Gore 517 U.S. at 600, 116 S.Ct. at 1611, 155 L. Ed.2d at 842 (Scalia J., dissenting). With all due respect to the other members of this Court, much the same could be said about the majority opinion in Mr. Kocher's case.

        Speaking of the three “guideposts” erected by the majority in Gore, Scalia notes that they are of little help, and actually highlight the arbitrary nature of the majority opinion in Gore:

        Of course it will not be easy for the States to comply with this new federal law of damages, no matter how willing they are to do so. In truth, the “guideposts” mark a road to nowhere; they provide no real guidance at all. . . .

         The Court has constructed a framework that does not genuinely constrain, that does not inform state legislatures and lower courts--that does nothing at all except confer an artificial air of doctrinal analysis upon its essentially ad hoc determination that this particular award of punitive damages was not “fair.”

Gore 517 U.S. at 605-06, 116 S.Ct. at 1613-14, 155 L. Ed.2d at 845-46 (Scalia J., dissenting). This is the logical conundrum the high Court and this Court find themselves in when trying to prove that a punitive award is too big - simply because it looks or feels that way to a human mind that does not easily digest large numbers.

        Resorting to the sort of examples teachers use with children, a million seconds is over 11 days, but a billion is almost 32 years. The mind rebels at such numbers. The majority noted that Oxford's parent company was worth $3,100,000,000 and that the jury awarded $34,000,000. The award still appears enormous. However, if with some zeros removed we learned that Oxford's parent company was worth $310,000 and the jury awarded punitive damages of $3,400, nobody would bat an eye, or even “raise a suspicious judicial eyebrow,” TXO Production Corp. v. Alliance Resources Corp., 509 U.S. 443, 481, 113 S.Ct. 2711, 2732, 125 L.Ed.2d 366, 394 (1993) (O'Connor J., dissenting).
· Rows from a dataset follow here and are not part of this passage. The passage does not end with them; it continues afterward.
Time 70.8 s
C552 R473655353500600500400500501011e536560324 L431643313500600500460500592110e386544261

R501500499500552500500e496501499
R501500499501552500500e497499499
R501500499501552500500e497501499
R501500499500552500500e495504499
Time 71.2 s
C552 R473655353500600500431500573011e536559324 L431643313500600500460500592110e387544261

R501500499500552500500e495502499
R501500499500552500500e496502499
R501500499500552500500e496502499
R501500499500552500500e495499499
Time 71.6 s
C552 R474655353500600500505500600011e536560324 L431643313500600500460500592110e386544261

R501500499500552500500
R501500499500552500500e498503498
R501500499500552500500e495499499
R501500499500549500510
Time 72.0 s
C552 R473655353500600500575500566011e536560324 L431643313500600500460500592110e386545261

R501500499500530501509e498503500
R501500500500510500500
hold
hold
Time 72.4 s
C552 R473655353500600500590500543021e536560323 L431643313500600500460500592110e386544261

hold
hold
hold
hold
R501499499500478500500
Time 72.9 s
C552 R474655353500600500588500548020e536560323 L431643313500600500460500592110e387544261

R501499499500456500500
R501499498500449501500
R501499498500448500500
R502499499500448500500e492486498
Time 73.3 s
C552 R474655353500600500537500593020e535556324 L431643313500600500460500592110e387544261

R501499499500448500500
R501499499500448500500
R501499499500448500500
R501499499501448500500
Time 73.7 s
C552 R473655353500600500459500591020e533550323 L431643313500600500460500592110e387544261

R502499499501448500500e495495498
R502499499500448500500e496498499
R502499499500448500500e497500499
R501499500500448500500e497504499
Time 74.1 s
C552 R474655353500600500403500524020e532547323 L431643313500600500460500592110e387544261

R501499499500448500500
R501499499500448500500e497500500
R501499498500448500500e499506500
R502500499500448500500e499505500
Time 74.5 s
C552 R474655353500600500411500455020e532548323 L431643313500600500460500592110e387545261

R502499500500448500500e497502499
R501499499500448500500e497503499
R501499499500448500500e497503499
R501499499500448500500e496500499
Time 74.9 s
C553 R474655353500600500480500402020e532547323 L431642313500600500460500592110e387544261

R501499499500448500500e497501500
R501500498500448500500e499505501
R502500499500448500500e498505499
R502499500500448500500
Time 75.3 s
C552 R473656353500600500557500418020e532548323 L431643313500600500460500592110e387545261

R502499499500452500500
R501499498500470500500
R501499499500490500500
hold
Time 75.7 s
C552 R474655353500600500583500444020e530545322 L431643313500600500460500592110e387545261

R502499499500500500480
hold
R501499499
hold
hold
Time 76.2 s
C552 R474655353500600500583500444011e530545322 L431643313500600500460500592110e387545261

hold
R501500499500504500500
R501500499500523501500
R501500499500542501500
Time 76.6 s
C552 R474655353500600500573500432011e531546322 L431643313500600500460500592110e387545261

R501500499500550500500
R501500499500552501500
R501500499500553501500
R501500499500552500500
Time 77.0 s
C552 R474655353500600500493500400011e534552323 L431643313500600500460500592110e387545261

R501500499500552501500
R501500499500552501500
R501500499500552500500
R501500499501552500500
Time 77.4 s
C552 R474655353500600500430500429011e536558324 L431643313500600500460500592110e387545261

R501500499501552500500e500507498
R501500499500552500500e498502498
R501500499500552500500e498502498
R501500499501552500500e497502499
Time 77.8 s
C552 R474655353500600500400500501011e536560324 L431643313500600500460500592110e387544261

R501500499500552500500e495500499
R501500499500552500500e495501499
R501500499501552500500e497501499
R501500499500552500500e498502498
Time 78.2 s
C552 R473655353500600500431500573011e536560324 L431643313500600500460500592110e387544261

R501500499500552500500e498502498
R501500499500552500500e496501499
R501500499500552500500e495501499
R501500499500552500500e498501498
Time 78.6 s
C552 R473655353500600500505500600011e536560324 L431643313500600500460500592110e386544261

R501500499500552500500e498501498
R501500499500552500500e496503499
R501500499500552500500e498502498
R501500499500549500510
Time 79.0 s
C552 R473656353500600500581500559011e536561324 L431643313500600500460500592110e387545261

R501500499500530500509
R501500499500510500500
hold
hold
        The majority opinion deserves credit for not openly embracing the seductively simple arguments of Campbell and Gore, but I fear some of that logic has affected the decision to reverse this case. A blind adherence to an arbitrary upper limit or the application of any ratio to a punitive damage award means that, we, as a country, will punish the corner gas station more than a world-wide giant, or the local coffee shop more than some national chain, simply because the giant companies are too wealthy for us to understand. The message we send is, if you are big enough, you can pretty much do what you want.

        Because I think the majority opinion sends just this message to Oxford and companies similarly situated, I must respectfully dissent.

Footnote: 1
    I note that able appellate counsel did not represent Oxford until after the trial, and that Oxford's trial counsel was not retained until shortly before the trial, and had nothing to do with the pattern of discovery violations. Indeed, both trial and appellate counsel faced a significant challenge in representing a client as appealing and cooperative as Oxford.